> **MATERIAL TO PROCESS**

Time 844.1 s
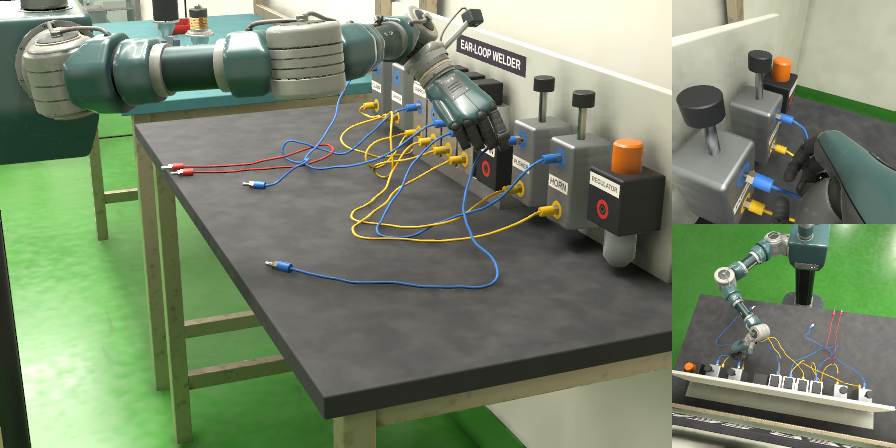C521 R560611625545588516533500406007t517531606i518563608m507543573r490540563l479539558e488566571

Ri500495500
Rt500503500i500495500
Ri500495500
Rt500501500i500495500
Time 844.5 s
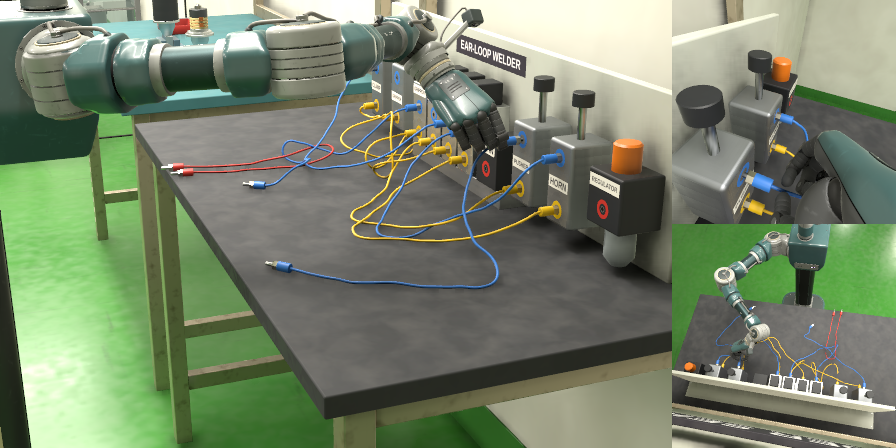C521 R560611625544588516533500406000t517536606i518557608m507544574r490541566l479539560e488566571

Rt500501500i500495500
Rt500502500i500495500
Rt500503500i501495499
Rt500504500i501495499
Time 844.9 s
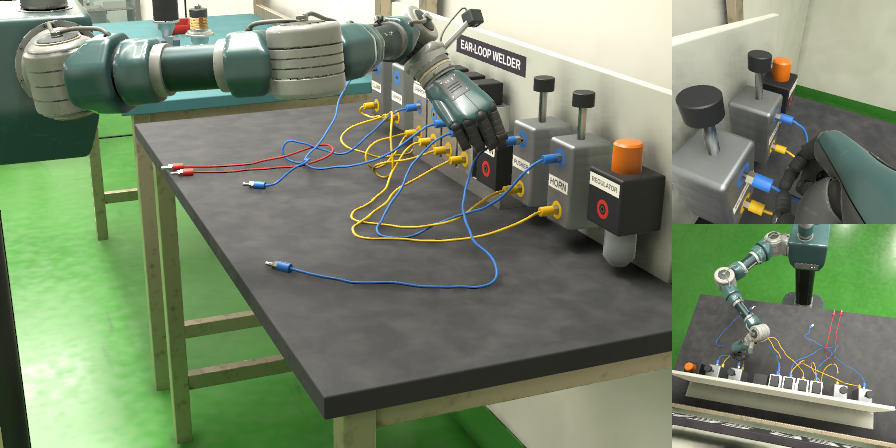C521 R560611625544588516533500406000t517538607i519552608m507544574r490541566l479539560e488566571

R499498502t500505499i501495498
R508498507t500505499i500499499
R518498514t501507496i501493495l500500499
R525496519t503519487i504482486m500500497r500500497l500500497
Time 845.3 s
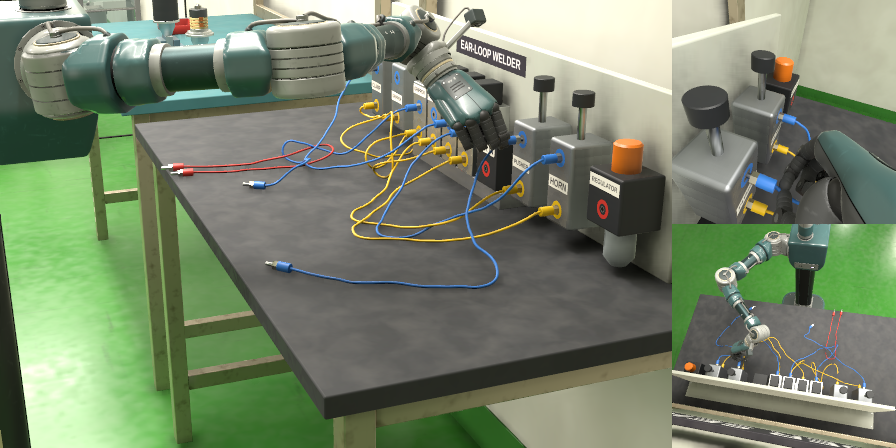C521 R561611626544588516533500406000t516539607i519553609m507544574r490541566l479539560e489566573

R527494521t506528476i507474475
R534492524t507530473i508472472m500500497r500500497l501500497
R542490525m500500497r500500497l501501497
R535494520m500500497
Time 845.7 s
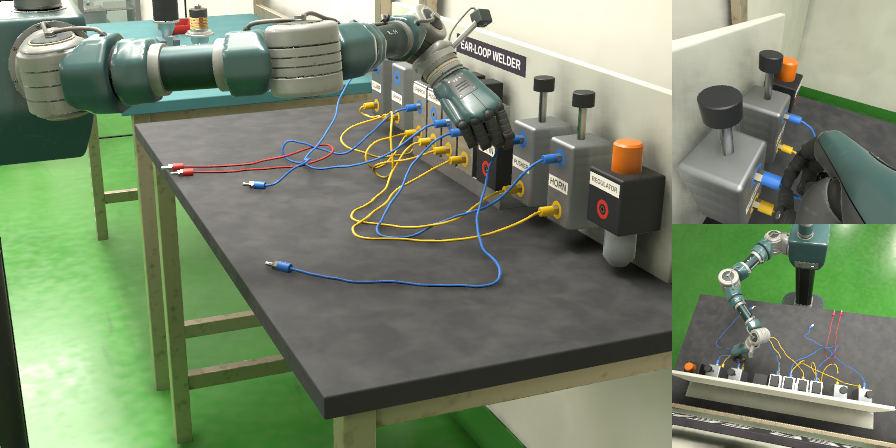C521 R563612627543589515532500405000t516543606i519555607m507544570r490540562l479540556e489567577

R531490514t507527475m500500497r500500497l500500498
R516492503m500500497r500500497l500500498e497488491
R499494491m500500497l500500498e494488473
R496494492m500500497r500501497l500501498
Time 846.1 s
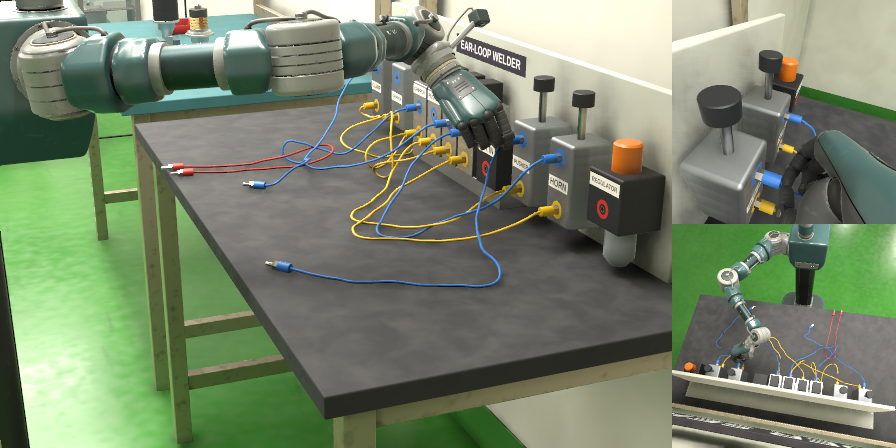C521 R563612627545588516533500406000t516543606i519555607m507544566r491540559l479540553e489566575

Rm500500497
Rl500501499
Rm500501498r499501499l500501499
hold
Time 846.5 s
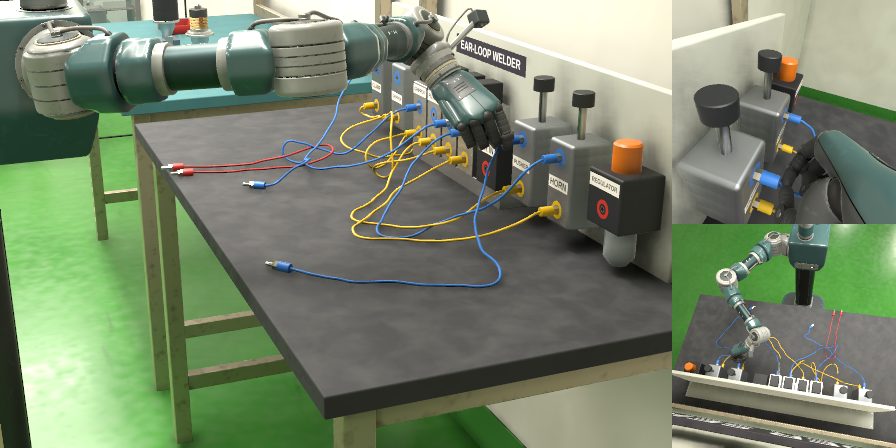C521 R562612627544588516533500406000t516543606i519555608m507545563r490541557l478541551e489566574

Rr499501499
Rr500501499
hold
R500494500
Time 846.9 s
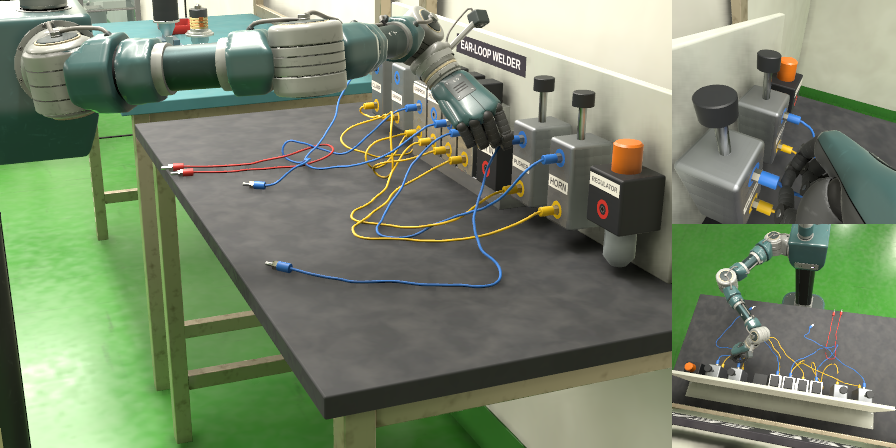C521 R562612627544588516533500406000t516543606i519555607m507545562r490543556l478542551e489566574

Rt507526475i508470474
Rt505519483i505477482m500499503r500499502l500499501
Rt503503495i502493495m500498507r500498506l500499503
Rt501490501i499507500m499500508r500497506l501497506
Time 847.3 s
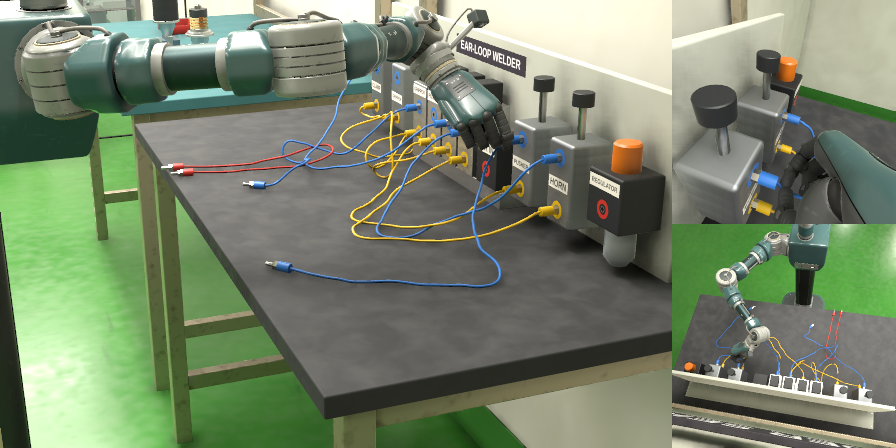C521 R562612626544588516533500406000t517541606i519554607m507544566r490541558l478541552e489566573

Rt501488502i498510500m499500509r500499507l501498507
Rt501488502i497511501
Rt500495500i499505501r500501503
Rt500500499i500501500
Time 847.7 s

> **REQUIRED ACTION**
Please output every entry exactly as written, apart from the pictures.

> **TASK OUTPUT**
Time 844.1 s
C521 R560611625545588516533500406007t517531606i518563608m507543573r490540563l479539558e488566571

Ri500495500
Rt500503500i500495500
Ri500495500
Rt500501500i500495500
Time 844.5 s
C521 R560611625544588516533500406000t517536606i518557608m507544574r490541566l479539560e488566571

Rt500501500i500495500
Rt500502500i500495500
Rt500503500i501495499
Rt500504500i501495499
Time 844.9 s
C521 R560611625544588516533500406000t517538607i519552608m507544574r490541566l479539560e488566571

R499498502t500505499i501495498
R508498507t500505499i500499499
R518498514t501507496i501493495l500500499
R525496519t503519487i504482486m500500497r500500497l500500497
Time 845.3 s
C521 R561611626544588516533500406000t516539607i519553609m507544574r490541566l479539560e489566573

R527494521t506528476i507474475
R534492524t507530473i508472472m500500497r500500497l501500497
R542490525m500500497r500500497l501501497
R535494520m500500497
Time 845.7 s
C521 R563612627543589515532500405000t516543606i519555607m507544570r490540562l479540556e489567577

R531490514t507527475m500500497r500500497l500500498
R516492503m500500497r500500497l500500498e497488491
R499494491m500500497l500500498e494488473
R496494492m500500497r500501497l500501498
Time 846.1 s
C521 R563612627545588516533500406000t516543606i519555607m507544566r491540559l479540553e489566575

Rm500500497
Rl500501499
Rm500501498r499501499l500501499
hold
Time 846.5 s
C521 R562612627544588516533500406000t516543606i519555608m507545563r490541557l478541551e489566574

Rr499501499
Rr500501499
hold
R500494500
Time 846.9 s
C521 R562612627544588516533500406000t516543606i519555607m507545562r490543556l478542551e489566574

Rt507526475i508470474
Rt505519483i505477482m500499503r500499502l500499501
Rt503503495i502493495m500498507r500498506l500499503
Rt501490501i499507500m499500508r500497506l501497506
Time 847.3 s
C521 R562612626544588516533500406000t517541606i519554607m507544566r490541558l478541552e489566573

Rt501488502i498510500m499500509r500499507l501498507
Rt501488502i497511501
Rt500495500i499505501r500501503
Rt500500499i500501500
Time 847.7 s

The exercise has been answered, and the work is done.